Within days, the pension is like a schoolyard. What was once the dining room is now the operations room. My maps hang on the walls, with areas colored red where we have people bringing us information and green where we need to find people. Recruits sort the intelligence the couriers bring. They always arrive at dinnertime, devouring the trout Josette’s son, Lucien, catches from the stream. My gramophone plays a mix of jazz and classical, and the air is thick with cigarette smoke and the scent of Josette’s cooking.

Soon, Baston sends me a note: They’re still looking for Navarre . Luckily no one thinks “Navarre’s mistress” is worth questioning. What knowledge would she have, besides how to crease the bedsheets?

I hope you know I don’t believe you occupy that position, Bastion’s note continues. Not just because Navarre loves his wife. But because I’ve come to see that you are honorable.

It makes me soften even more toward the traditionalist with a revolutionary’s heart.

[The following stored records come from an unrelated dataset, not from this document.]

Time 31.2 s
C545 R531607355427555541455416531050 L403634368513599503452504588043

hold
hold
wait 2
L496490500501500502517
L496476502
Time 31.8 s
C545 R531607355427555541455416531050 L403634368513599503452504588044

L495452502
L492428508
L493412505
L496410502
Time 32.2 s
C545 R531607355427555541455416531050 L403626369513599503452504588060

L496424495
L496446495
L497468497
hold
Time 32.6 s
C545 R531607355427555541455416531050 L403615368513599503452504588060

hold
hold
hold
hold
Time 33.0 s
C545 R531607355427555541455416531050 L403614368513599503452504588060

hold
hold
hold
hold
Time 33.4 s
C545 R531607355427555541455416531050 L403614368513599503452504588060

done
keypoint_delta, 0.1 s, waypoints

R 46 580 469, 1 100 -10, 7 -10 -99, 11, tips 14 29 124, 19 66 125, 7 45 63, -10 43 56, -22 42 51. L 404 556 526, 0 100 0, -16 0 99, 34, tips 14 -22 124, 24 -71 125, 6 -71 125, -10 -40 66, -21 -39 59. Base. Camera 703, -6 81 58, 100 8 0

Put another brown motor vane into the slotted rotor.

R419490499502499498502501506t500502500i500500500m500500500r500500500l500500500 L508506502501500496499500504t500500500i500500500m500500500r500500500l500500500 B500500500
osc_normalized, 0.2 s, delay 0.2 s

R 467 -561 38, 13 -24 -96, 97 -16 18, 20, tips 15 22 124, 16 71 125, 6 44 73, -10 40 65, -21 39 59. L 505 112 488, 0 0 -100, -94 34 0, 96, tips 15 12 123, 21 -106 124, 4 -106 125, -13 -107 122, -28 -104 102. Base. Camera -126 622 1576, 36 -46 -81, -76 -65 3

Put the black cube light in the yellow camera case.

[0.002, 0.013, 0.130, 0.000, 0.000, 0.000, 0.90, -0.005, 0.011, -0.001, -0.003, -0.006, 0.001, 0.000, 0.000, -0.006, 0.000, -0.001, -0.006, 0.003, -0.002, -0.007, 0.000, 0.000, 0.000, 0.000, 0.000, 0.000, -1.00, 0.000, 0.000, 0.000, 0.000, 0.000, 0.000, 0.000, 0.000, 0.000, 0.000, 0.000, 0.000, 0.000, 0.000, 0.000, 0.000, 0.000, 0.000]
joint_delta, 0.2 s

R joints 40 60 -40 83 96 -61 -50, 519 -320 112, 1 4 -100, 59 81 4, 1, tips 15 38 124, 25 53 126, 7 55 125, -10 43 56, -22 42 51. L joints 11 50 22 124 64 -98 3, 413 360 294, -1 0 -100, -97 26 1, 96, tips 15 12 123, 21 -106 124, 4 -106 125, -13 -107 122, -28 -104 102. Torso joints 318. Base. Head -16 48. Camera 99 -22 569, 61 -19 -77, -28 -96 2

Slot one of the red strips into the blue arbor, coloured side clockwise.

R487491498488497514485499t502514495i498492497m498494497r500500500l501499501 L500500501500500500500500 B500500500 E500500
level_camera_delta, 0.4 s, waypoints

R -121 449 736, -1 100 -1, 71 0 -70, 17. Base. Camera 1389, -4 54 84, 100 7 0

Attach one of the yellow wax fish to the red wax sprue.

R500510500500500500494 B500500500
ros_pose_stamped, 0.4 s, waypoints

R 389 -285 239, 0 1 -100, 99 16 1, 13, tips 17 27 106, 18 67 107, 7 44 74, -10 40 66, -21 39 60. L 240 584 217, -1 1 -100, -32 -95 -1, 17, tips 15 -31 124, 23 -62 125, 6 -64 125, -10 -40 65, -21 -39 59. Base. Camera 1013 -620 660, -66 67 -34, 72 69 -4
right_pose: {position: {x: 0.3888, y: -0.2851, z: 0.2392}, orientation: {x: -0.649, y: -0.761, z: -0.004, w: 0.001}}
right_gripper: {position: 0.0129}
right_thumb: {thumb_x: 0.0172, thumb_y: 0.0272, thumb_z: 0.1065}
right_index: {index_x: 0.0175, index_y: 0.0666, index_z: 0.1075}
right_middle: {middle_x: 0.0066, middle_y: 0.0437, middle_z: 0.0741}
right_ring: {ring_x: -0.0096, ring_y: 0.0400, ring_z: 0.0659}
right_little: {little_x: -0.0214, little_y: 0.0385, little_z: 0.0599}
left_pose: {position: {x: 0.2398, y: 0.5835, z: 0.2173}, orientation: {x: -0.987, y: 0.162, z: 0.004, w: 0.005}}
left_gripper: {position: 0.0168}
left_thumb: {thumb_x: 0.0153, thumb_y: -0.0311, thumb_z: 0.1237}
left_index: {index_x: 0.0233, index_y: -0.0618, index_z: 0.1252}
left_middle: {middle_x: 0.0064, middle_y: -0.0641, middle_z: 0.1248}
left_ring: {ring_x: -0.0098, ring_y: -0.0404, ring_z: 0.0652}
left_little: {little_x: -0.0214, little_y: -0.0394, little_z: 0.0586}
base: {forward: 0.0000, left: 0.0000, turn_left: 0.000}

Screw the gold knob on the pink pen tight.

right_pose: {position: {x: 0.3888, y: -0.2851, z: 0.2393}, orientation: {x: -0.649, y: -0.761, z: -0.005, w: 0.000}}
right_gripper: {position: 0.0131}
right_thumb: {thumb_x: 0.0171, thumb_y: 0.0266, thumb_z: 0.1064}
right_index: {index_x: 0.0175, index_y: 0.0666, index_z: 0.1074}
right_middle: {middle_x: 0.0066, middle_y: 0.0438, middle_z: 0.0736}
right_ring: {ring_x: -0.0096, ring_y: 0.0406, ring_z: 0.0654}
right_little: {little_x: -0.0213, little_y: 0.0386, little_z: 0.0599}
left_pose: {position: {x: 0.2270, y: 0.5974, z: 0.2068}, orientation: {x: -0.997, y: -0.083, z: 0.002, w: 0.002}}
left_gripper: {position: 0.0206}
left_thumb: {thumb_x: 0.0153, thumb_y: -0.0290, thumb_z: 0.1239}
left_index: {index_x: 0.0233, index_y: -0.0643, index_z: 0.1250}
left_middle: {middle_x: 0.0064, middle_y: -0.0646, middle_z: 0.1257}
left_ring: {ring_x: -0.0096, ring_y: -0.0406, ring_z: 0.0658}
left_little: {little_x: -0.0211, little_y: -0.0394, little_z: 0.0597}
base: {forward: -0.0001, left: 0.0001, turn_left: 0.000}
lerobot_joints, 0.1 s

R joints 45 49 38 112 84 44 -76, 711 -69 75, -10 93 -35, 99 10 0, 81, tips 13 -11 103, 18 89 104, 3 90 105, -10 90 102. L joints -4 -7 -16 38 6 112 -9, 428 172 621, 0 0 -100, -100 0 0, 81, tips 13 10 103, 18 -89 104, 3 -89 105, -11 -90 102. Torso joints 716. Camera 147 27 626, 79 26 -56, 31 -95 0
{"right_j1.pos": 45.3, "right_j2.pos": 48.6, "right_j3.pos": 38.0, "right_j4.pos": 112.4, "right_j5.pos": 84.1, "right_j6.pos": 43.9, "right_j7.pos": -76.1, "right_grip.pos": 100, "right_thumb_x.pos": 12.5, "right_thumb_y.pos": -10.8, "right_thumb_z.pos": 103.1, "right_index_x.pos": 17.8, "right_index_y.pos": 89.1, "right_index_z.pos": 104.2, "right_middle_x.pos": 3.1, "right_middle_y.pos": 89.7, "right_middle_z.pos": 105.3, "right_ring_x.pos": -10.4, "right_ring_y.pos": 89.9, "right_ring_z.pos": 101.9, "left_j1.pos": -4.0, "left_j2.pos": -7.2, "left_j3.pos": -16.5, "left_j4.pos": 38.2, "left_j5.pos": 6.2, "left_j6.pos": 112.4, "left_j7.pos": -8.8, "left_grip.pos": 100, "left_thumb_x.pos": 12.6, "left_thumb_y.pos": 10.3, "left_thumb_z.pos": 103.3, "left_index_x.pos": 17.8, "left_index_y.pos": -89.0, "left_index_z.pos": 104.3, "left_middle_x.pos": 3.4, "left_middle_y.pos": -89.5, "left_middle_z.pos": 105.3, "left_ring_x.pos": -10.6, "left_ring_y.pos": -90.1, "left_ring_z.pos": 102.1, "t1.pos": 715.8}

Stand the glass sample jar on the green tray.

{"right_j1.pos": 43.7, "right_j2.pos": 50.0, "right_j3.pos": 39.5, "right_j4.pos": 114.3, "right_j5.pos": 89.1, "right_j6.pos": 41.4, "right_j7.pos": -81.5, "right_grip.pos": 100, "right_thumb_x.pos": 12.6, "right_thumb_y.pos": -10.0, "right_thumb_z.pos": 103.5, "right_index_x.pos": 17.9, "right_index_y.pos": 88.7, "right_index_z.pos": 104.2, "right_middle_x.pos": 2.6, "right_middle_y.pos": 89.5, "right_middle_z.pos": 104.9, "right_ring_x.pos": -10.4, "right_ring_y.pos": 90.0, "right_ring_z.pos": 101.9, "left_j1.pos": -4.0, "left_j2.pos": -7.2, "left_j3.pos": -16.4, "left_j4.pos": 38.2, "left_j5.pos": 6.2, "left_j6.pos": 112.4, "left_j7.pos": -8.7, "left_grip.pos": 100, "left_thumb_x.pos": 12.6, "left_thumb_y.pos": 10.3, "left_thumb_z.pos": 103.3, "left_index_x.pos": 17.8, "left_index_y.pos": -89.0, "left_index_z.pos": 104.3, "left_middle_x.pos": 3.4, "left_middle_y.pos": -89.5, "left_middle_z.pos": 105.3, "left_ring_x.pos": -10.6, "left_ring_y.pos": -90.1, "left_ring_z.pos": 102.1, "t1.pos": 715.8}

But April arrives with no word from Navarre.

Where are you? I think for the millionth time. Without the money the government gave us for the Légion, I can’t pay our agents. I emptied my bank account for last week’s wages. We need money from the British, not just for practicalities, but for hope. Today, there’s only the stale smell of last week’s Gauloises in the air. The couriers come in with messages and leave without the usual gift of a pack of cigarettes. We’ve run out, and I don’t know how long the men will keep coming if we give them nothing.

So I take out my diamond earrings—the only jewelry my father had the chance to give me—and I walk to the pawn shop. I return with enough money to keep us supplied with food and cigarettes for a couple of weeks. The agents race into town whooping. When Schaerrer returns, he drops a pack of Gitanes onto my desk.

“You didn’t have to,” I protest.

“Of course I did.”

April marches on. I still don’t know whether Navarre’s in an English prison or on his way back to France, and I’m wondering if I can sell my Cartier purse for funds, when the telephone rings.

“The Allies have agreed to work with us,” Navarre says.